Through all of this I know it’s not life or death but in my life, this has been the hardest thing I have had to endure from a health standpoint which makes me an EXTREMELY lucky individual. I am very VERY well aware of how fortunate I am. My vanity has taken a back seat. I feel endless gratitude for all my family and friends who have been there during this time who have unflinchingly accepted me and my rampant stubbornness for what we are.
Much of my life I have been so cruel to my own self in many ways but internally critiquing every “flaw” in my face is kind of my jam. So it is here I quit that shit because despite thinking I was too legit, I realize I am not. When you know better, you do better so that’s what I am going to do.
I don’t know why I am sharing this.
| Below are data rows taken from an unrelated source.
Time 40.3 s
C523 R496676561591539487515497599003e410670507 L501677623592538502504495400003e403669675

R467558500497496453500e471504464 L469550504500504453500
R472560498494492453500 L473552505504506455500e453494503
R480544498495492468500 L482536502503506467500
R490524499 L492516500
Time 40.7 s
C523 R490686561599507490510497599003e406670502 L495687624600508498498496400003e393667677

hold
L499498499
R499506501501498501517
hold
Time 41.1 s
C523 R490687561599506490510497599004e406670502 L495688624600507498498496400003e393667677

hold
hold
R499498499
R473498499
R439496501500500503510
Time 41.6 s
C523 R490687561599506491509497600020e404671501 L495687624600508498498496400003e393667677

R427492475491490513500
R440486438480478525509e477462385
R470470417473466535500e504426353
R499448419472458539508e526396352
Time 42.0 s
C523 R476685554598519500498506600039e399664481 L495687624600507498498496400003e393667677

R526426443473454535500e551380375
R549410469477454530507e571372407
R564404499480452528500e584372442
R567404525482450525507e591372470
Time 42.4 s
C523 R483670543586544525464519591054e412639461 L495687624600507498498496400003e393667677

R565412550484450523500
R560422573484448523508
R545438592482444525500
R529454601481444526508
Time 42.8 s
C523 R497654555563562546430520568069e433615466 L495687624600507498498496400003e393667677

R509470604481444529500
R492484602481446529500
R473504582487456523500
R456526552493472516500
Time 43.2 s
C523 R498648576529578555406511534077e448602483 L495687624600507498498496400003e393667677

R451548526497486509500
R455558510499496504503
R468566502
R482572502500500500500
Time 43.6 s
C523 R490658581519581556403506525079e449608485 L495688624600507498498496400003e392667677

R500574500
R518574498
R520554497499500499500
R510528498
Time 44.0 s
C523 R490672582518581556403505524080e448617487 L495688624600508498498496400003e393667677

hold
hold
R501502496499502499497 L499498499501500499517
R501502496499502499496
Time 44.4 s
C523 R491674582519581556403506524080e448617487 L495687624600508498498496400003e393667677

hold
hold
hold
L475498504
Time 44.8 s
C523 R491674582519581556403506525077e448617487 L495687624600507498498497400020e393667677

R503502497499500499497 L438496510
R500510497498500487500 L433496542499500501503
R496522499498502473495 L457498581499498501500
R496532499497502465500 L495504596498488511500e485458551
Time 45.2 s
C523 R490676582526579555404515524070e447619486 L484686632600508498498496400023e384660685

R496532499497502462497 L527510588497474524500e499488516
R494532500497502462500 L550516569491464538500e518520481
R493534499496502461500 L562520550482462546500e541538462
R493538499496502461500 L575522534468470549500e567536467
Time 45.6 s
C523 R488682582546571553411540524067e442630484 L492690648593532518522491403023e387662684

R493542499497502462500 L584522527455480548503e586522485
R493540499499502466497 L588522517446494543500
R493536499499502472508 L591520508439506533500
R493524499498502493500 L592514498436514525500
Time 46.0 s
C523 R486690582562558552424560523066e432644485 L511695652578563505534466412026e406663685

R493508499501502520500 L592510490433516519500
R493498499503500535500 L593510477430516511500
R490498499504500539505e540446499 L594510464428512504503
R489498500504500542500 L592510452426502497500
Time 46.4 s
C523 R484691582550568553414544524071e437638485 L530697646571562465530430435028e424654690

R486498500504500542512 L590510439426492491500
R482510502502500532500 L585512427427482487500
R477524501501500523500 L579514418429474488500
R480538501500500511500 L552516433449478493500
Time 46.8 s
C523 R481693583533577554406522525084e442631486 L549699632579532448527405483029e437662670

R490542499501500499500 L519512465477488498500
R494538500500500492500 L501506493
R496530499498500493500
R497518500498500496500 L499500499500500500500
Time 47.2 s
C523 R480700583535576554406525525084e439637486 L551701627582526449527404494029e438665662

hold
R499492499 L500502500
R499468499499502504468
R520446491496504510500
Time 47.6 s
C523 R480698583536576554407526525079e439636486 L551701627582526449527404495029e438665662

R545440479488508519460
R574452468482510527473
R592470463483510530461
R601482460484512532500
Maybe I do feel self-conscious and need to make it public so that when you see me, it won’t be some awkward explanation as to why my face looks like this? Maybe it’s some sort of processing that I need to do? I don’t know.
Either way, as clichéd as this sounds: I am weirdly happy this happened because I have gained a lot from it, so far. Being humbled is one of the best things that can happen to us for it brings great insight. Also, I can’t wait to make and eat Halloween Chex Mix.